[Spambayes] progress on POP+VM+ZODB deployment

Fri Oct 25 22:19:25 2002

I don't know if anyone else on Earth wants to manage their mail the
same way I do.  I've made some progress on hooking my mail up to
spambayes, however, and wanted to report on the deploment issues.

I read my mail with VM, an emacs mail reader.  My mail collects on a
couple of POP servers, and I fetch the mail directly from the POP
servers using VM.

I addressed the following issues:

- Incremental training from VM folders
- Scoring via a POP proxy
- Management of training data using ZODB

(I don't know if the last part was necessary or not, but I wanted to
use ZODB.  I think it's simplified some things.)

The runtime environment is fairly complicated.  It's got more moving
parts than I would like, but I don't know how to eliminate any of
them.  It's also slower than I would like, but I haven't done enough
profiling to really understand why.

There are a few open issues:

- It was hard to use the classifier module with ZODB because of the
  __slots__.  I ended up using the WordInfo objects unchanged, and
  __slots__ there helped minimize storage.  But I wanted to make the
  Bayes class persistent and I couldn't do that because of the slots.
  Since there's only a single Bayes instance, I can't see why it needs
  to use __slots__.

- It thought it would be nice if spambayes was a package, so I could
  separate it from my code.  It can't work as a package, though,
  because it contains a copy of the email package.  When I turned
  spambayes into a package, it ended up treating email as a
  subpackage.  My apps ended up getting two copies of the email
  package loaded -- one from the std library and one as a subpackage
  of spambayes.  The duplication broke a bunch of isinstance() tests.

- Configuration.  It would be nice to use the existing options
  framework and extend it with application-specific options (like the
  POP ports, the ZEO server location, etc.).  It isn't clear what the
  best way to extend Options is.

The different components involved in the setup are:

- A ZEO server managing a ZODB database.

  I have a long-running ZEO server process.  By using ZEO, multiple
  clients can access the database at the same time.  Clients connect
  to the server using a Unix domain socket.

- A persistent mail profile based on VM folders.
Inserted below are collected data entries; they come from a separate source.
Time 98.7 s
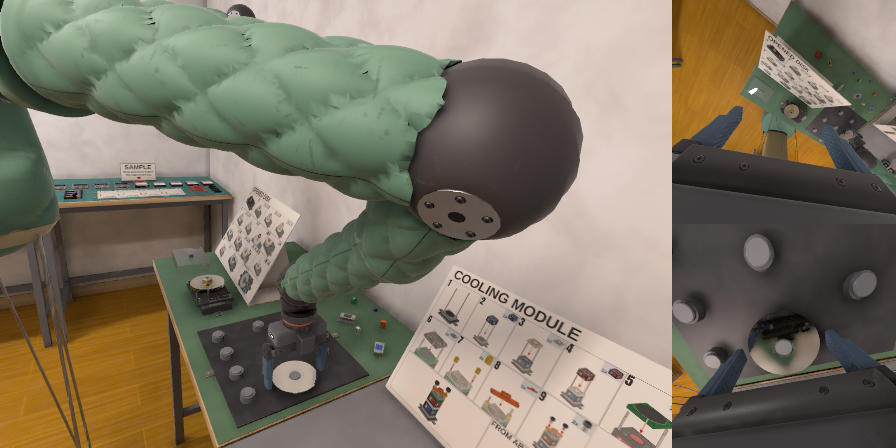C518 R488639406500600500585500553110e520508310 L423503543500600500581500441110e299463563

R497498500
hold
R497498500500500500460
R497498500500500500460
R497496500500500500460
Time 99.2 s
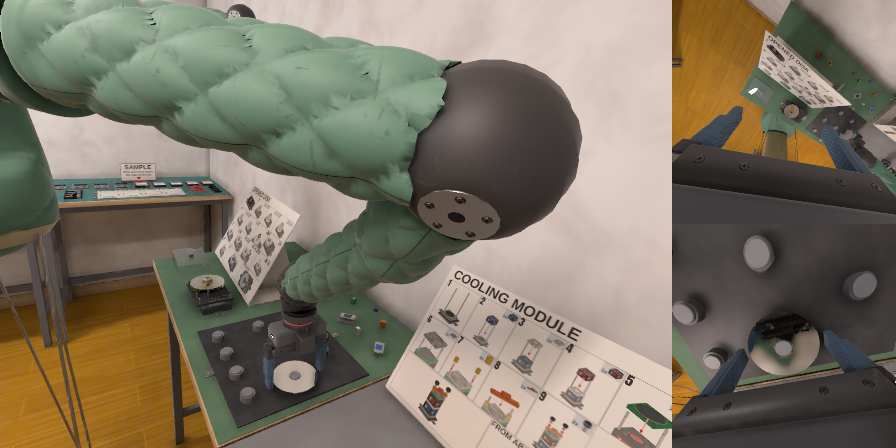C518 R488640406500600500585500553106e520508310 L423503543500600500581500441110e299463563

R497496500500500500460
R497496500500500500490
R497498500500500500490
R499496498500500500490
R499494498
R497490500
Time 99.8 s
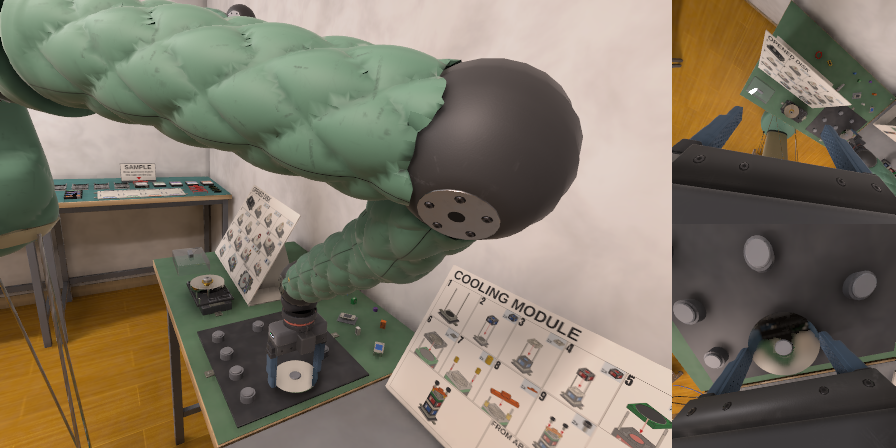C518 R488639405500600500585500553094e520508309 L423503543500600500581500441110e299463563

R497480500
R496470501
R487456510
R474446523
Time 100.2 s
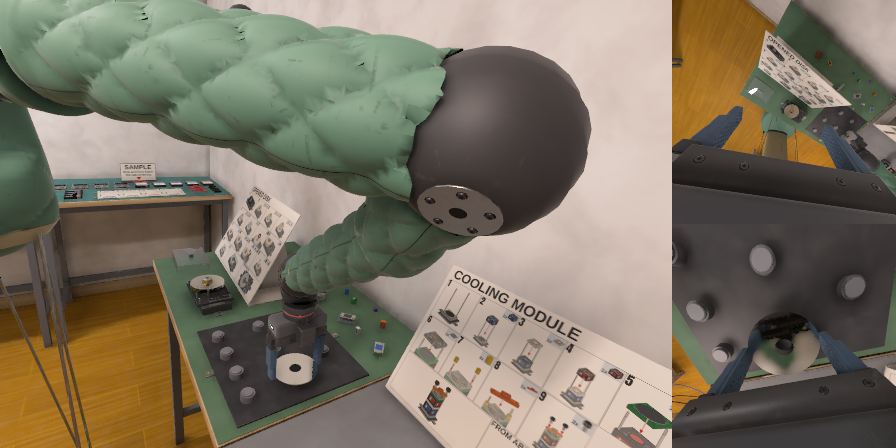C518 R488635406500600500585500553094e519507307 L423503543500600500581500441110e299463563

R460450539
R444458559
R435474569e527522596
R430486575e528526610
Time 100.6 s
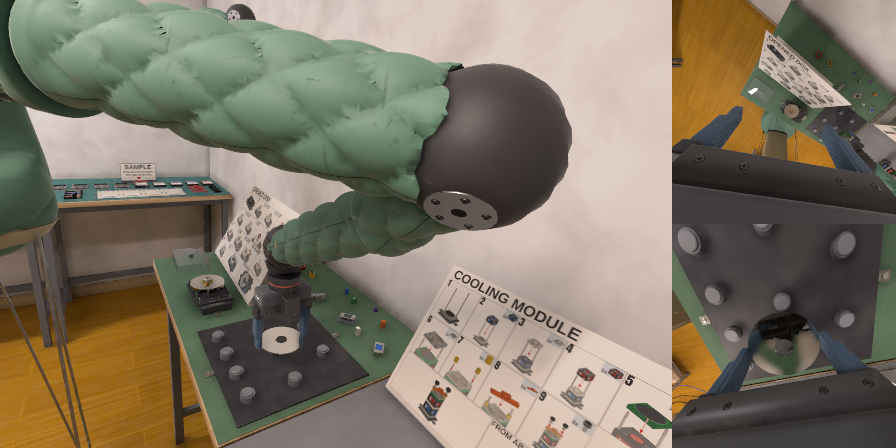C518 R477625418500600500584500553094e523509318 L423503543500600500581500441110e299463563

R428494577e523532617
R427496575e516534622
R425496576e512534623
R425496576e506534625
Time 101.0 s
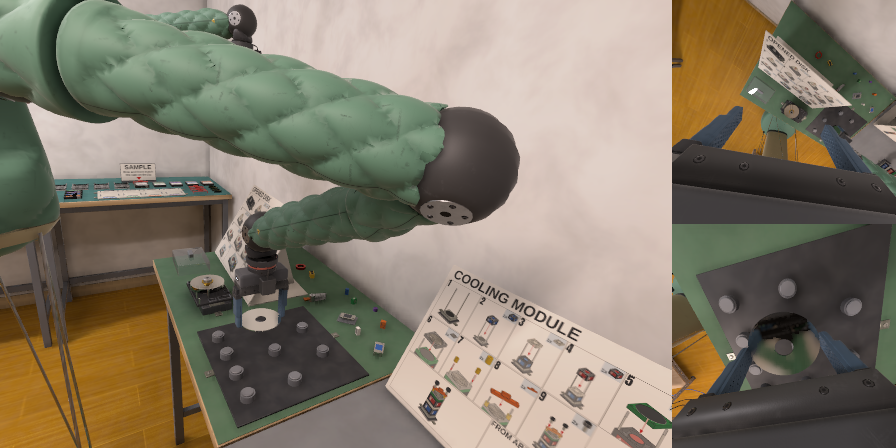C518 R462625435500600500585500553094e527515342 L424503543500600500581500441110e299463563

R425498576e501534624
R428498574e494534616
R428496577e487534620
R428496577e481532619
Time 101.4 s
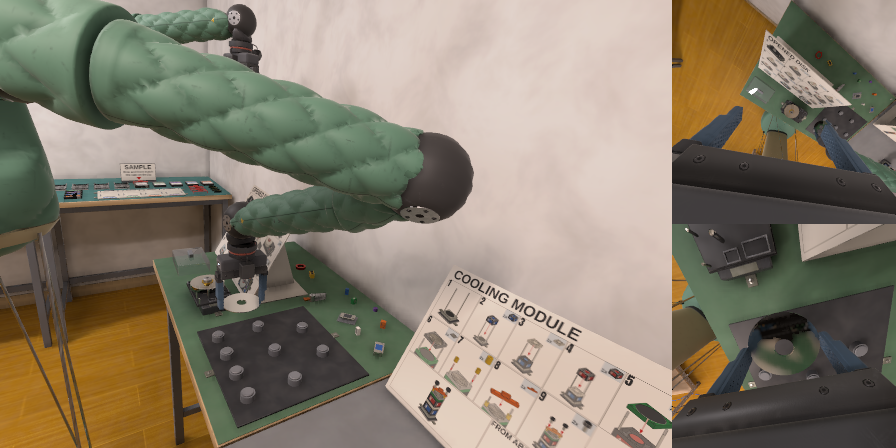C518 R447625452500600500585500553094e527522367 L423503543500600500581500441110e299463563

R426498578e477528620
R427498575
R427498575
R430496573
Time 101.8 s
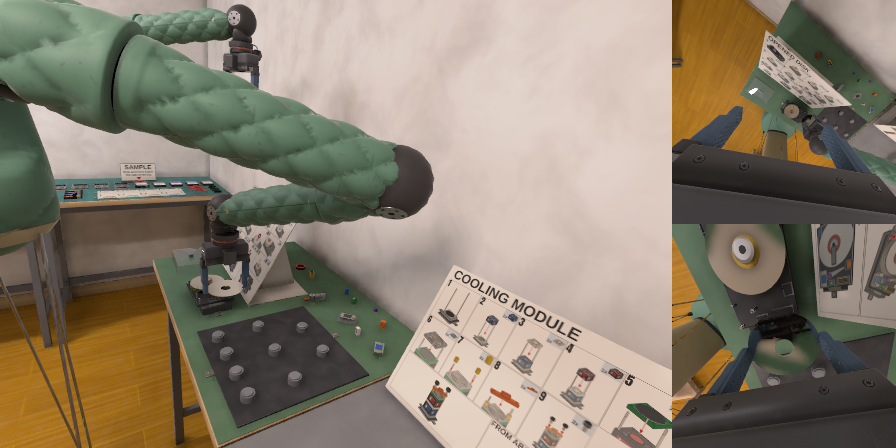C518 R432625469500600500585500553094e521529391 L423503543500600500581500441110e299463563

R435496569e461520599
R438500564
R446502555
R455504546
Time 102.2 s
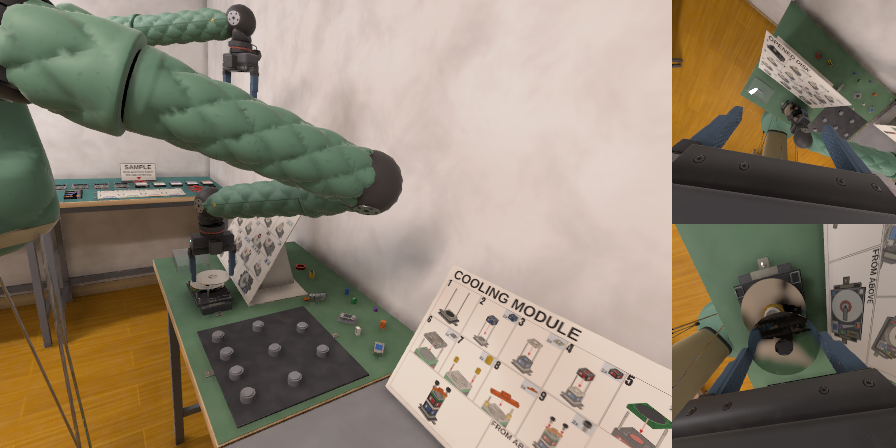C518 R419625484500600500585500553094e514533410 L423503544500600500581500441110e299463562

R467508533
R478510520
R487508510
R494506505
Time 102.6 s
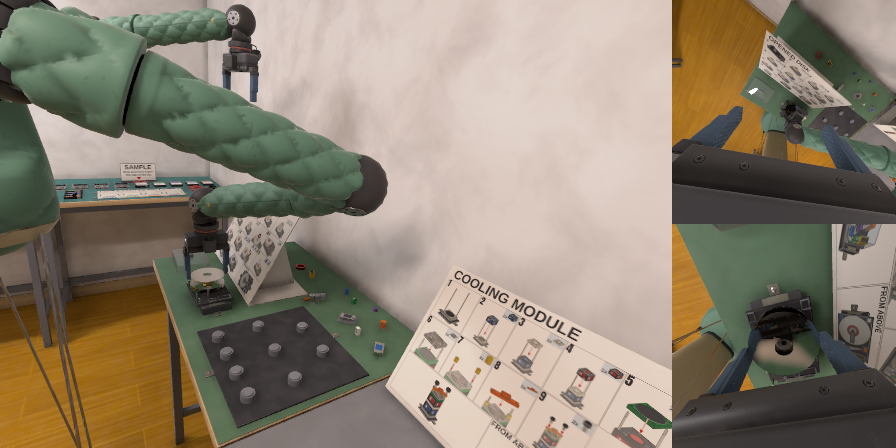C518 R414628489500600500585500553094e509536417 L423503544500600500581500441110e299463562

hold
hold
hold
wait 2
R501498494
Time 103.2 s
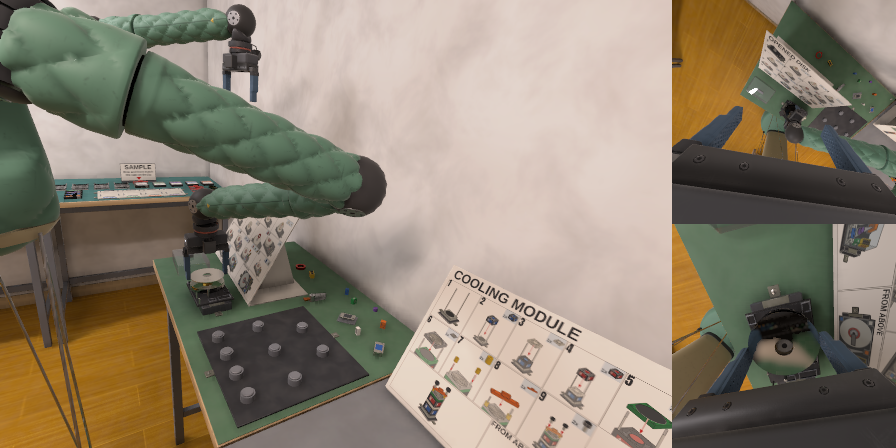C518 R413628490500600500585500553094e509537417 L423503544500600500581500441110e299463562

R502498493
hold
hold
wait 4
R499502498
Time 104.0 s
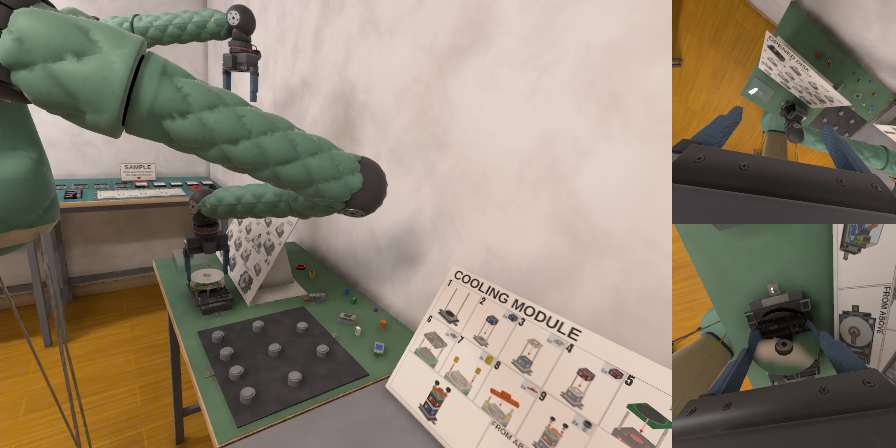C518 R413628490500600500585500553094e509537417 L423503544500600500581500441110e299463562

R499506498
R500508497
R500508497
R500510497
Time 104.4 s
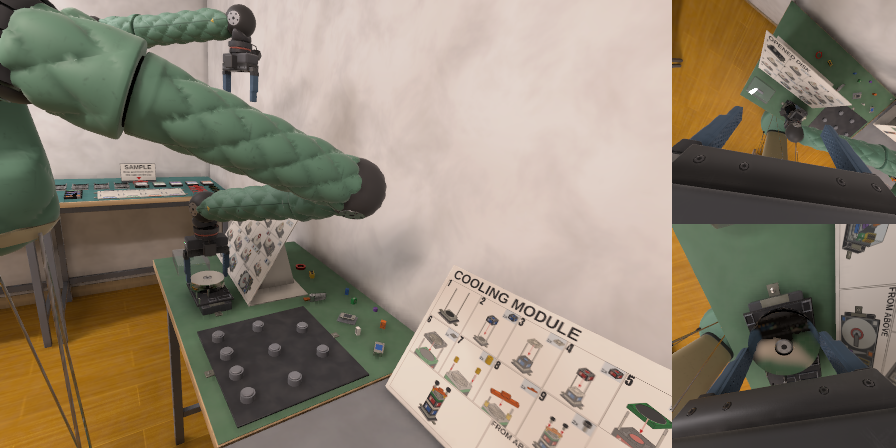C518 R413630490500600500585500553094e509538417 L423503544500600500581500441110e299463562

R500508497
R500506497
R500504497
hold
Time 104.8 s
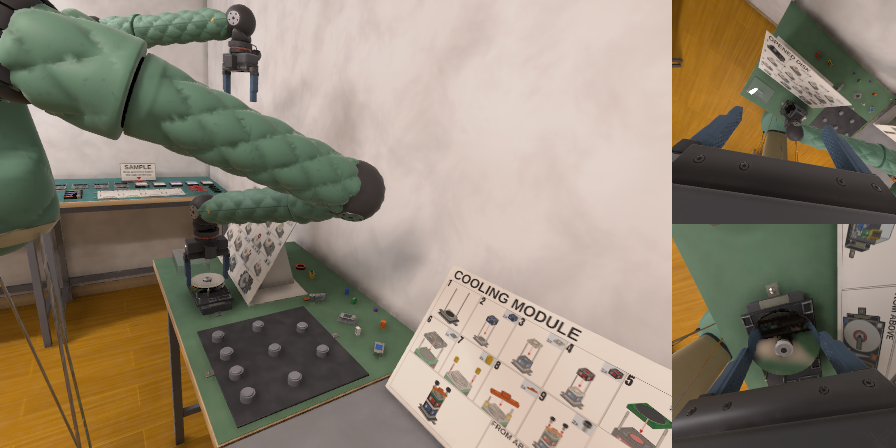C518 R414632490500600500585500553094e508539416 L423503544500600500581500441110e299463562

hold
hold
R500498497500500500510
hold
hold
  The profile is stored in the database.  A VM folder is just a Unix
  mailbox.  A config file contains a list of folders that contain ham
  and a list of folders that contain spam.  The profile manages these
  folders and a spambayes classifier.

- A training program, update.py.

  The training program scans the folders listed in the profile.  When
  it finds new messages, it learns from them.  When it finds that a
  message was deleted, it unlearns it.  This process is incremental,
  but it depends on the mailbox module to parse the folders.  The
  parsing is definitely slow -- especially for large folders.

- A POP3 proxy

  I wrote my own proxy based on SocketServer.ThreadingTCPServer.  I
  don't like the asynchat style of programming, and I was having
  trouble integrating pop3proxy with ZEO.  They both use ZEO, but the
  way they use them seemed to be causing deadlocks :-(.

  The proxy uses the strategy as pop3proxy, intercepting messages and
  adding a spam score header.  I add a header like this:

     From: Martijn Pieters <mj@zope.com>
     To: <geeks@zope.com> (Zope.Com Geeks)
     Cc: sa@zope.com
     Subject: [Zope.Com Geeks] Zope.org storage server was down..
     Date: Fri, 25 Oct 2002 17:10:42 -0400
     X-Spambayes: 0.001

  The proxy doesn't do anything other than add the header.

- A set of VM filters and tools for handling spam and training.

  I wrote some little elisp functions.  One saves a message to the
  spam training folder and deletes it.  Another saves a message to
  the ham training folder, but does not delete it.  A third pipes it
  to a small Python script that prints out the evidence for a message.

  The next step is to add autofoldering rules that file spam above a
  certain threshold to the spam folder and messages in the middle to
  an unsure folder.  That's a standard VM thing, but I haven't done it
  yet.

The total code base is about 2000 lines of code, half of it in the POP
proxy.  I'd be happy to check it in to the spambayes project if anyone
else wants to try to use parts of it.

Jeremy